Baca Tulis, Kunci Hidup Manusia
Saban tanggal 17 Mei diperingati sebagai Hari Buku Nasional (HarBukNas). Tujuannya jelas untuk memacu minat baca masyarakat. Sekaligus melanggengkan percetakan, perputaran, dan penjualan buku-buku.
Namun mungkin kita akan sedikit kaget jika menilik data UNESCO. Di sana tercatat bahwa minat baca buku masyarakat Indonesia hanya 0,0001%. Artinya, dari 1000 orang Indonesia hanya 1 orang yang rajin membaca. Ironi — tragedi.
Kita boleh percaya boleh tidak dengan data di atas. Tapi faktanya sejak digitalisasi merajai dunia, hampir segala yang berbentuk manual ditinggalkan. Termasuk buku. Khalayak lebih eksis menggunakan alat super canggih cum super cepat bernama ponsel pintar. Dengannya dunia bak di genggaman tangan. Mengakses apapun saja bisa. Cukup dengan satu dua sentuhan.
Tak ayal imbasnya banyak penerbit buku, majalah, buletin, dan surat kabar gulung tikar. Atau mau tak mau mereka bertahan sekuat tenaga, hadir dengan format digital. Wajar saja apabila minat baca buku masyarakat kita kian pudar dan berkurang.

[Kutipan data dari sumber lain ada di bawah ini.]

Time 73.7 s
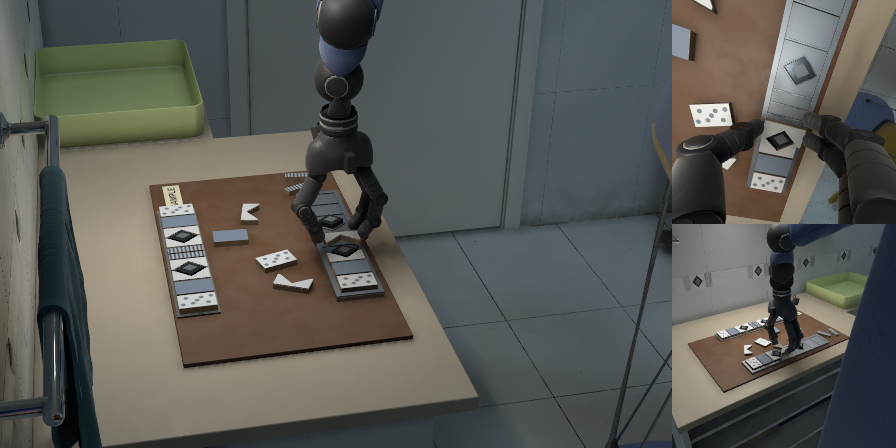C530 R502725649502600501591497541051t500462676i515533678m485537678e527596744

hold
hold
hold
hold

Sebetulnya yang menjadi problem itu bukan bukunya. Melainkan minat bacanya. Buku hanyalah objek. Dan objek bisa macem-macem. Dengan perangkat digital (internet, aplikasi) kita sangat mudah mendapatkan sumber bacaan dan informasi. Mulai dari e-book, blog, Al-Qur’an digital, portal berita online, hingga situs web. Dan kita bisa menjangkau itu semua.
Meski di sisi lain kita sepakat, membaca buku, majalah, koran, atau Al-Qur’an secara fisik (kertas) dengan format digital memiliki kesan dan nuansa yang berbeda. Saya pun merasakannya. Sampai sekarang tetap lebih nyaman dan betah berlama-lama untuk membaca buku, koran, atau Al-Qur’an secara manual.
Toh esensi utamanya ialah membaca. Tidak masalah mau membaca buku fisik atau digital. Bahkan kalau diperluas lagi konteksnya, aktivitas membaca tidak sekadar membaca teks, huruf, atau literer. Lebih dari itu. Bahasa Al-Qur’an-nya, Iqra’.
Seperti yang termaktub dalam surah Al Alaq 1-5 yang menjadi wahyu pertama Baginda Muhammad Saw. Disana ada dua kata kunci. Iqra‘ (bacalah), dan qalam (pena). Hal tersebut seakan menegaskan bahwa “baca tulis” adalah kunci hidup manusia.
Membaca apa? Membaca apa saja yang tersuguh di alam semesta (Ayat qauliyah maupun kauniyah). Menulis apa? Menulis apa saja yang tertangkap dari proses demi proses membaca.
Menulis dan membaca merupakan satu paket. Keduanya tak terpisahkan. Kita tidak mungkin bisa menulis tanpa lebih dulu membaca. Dengan membaca, kita akan memperoleh “sesuatu” yang bisa kita tuliskan. Teruuus begitu. Sustainability. Alias istiqomah. Laiknya yang dilakoni Simbah (Mbah Nun). Sejak belia hingga usia senja, beliau sregep menulis dan membaca.
Sehingga, mau dimana pun dan kapan pun, jangan sampai kita berhenti membaca (teks dan non-teks). Meng-Iqra-i setiap detak detik masa dan peristiwa. Lalu menuliskannya dengan pena (qalam).